Coronavirus – Credit CDC PHIL
The news yesterday that a third member of the same family has contracted the novel coronavirus (see HPA: UK NCoV Cluster Expands To Three Cases) has prompted this third update of the past week from the World Health Organization’s GAR (Global Alert and Response) Network.
First the WHO Update, then I’ll return and try to put the events of this week into perspective.
16 February 2013 - The United Kingdom (UK) has informed WHO of another confirmed case of infection with the novel coronavirus (NCoV). This is the third case confirmed in the country this month and is in the same family cluster as the two recently confirmed cases.
The latest confirmed case does not have recent travel history outside the UK. The case is recovering from mild respiratory illness and is currently well.

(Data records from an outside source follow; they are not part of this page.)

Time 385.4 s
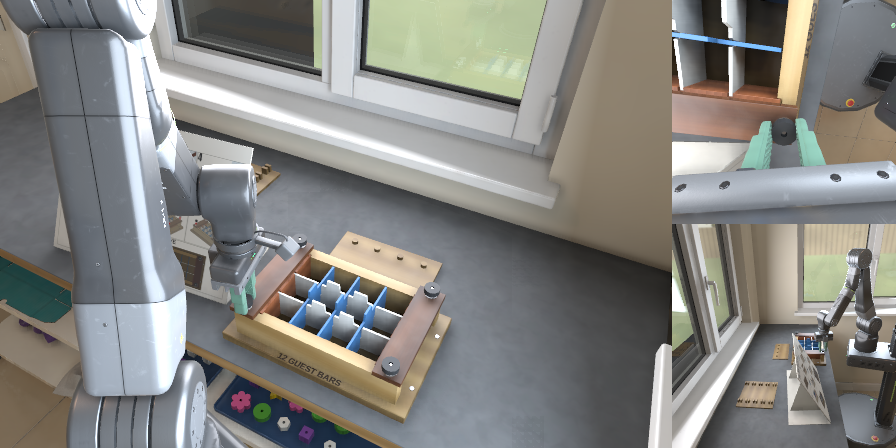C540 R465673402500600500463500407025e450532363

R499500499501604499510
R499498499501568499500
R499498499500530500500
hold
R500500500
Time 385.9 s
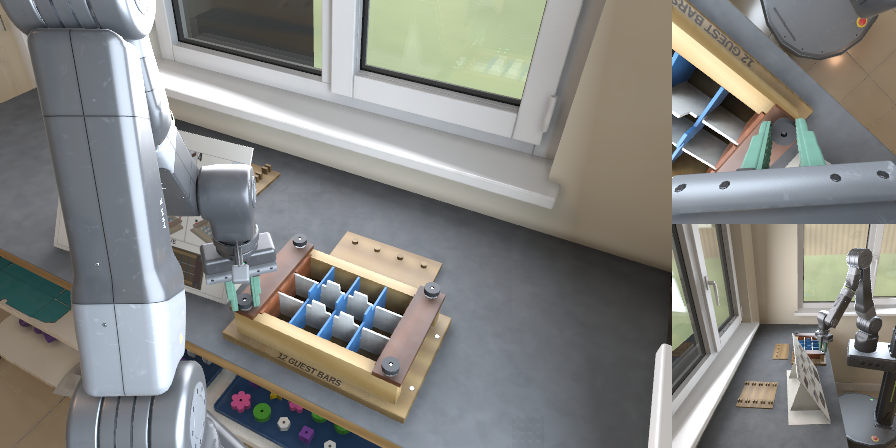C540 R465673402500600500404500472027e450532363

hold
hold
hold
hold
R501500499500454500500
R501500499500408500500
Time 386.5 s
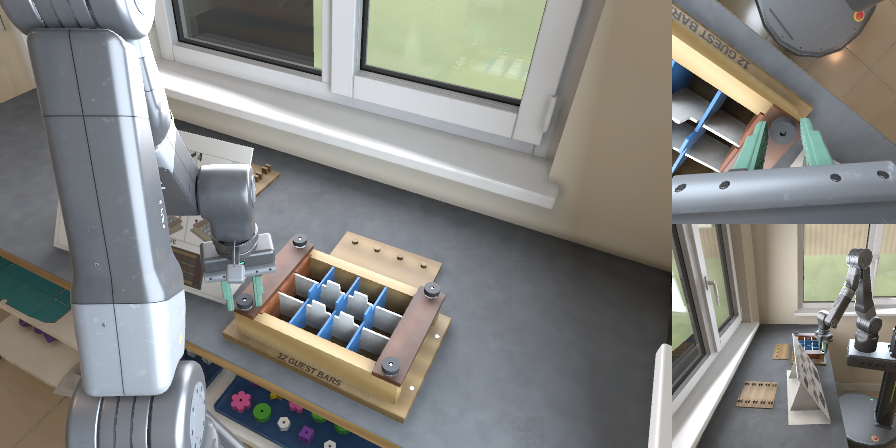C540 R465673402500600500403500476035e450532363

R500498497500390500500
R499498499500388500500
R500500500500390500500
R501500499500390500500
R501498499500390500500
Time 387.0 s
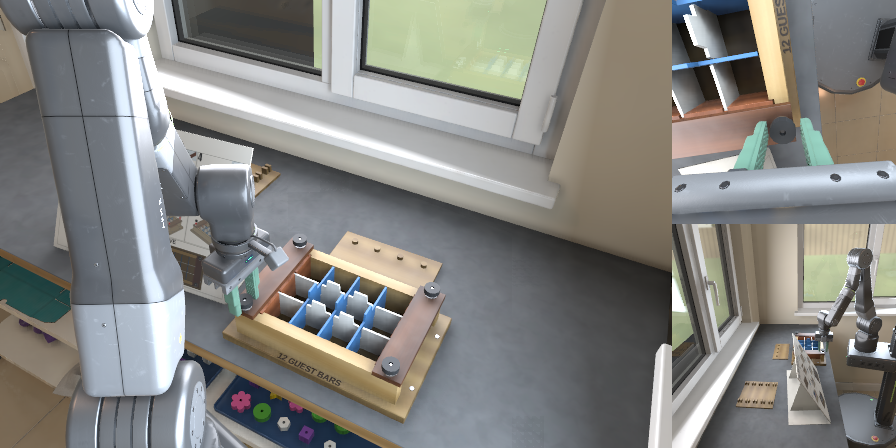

The confirmation with NCoV in this case with no recent travel history indicates that infection was acquired in the UK. Although this new case offers further indications of person-to-person transmission, no sustained person-to-person transmission has been identified.
The Health Protection Agency (HPA) is following up on all close contacts who may have been exposed to the recently confirmed cases.

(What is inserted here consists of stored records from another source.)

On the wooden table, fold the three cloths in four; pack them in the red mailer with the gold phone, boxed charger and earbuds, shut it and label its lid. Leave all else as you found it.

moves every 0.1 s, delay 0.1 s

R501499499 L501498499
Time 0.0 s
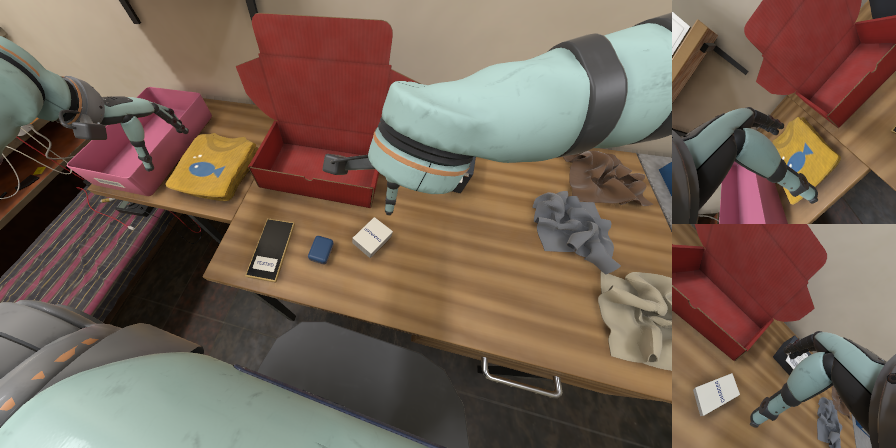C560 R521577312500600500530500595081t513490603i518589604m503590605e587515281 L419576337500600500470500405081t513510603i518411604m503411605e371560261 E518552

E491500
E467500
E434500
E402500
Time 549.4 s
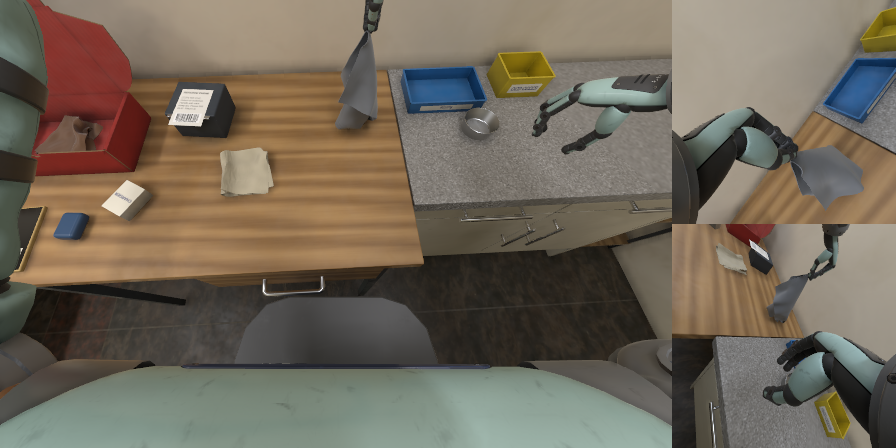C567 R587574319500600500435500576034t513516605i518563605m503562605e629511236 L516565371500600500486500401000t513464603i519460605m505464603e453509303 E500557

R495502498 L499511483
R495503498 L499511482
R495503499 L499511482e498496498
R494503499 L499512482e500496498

As of 16 February 2013, WHO is informed of a total of 12 confirmed cases of human infection with NCoV, including five deaths.

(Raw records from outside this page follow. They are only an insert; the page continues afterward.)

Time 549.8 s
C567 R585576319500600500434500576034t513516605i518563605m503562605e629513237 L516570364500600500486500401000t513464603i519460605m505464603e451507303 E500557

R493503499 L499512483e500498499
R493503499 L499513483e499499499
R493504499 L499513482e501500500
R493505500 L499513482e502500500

Based on the current situation and available information, WHO encourages all Member States to continue their surveillance for severe acute respiratory infections (SARI) and to carefully review any unusual patterns. Testing for the new coronavirus should be considered in patients with unexplained pneumonias, or in patients with unexplained severe, progressive or complicated respiratory illness not responding to treatment.
Any clusters of SARI or SARI in healthcare workers should be thoroughly investigated, regardless of where in the world they occur.
New cases and clusters of the NCoV should be reported promptly both to national health authorities and to WHO.
WHO does not advise special screening at points of entry with regard to this event nor does it recommend that any travel or trade restrictions be applied.
WHO continues to closely monitor the situation.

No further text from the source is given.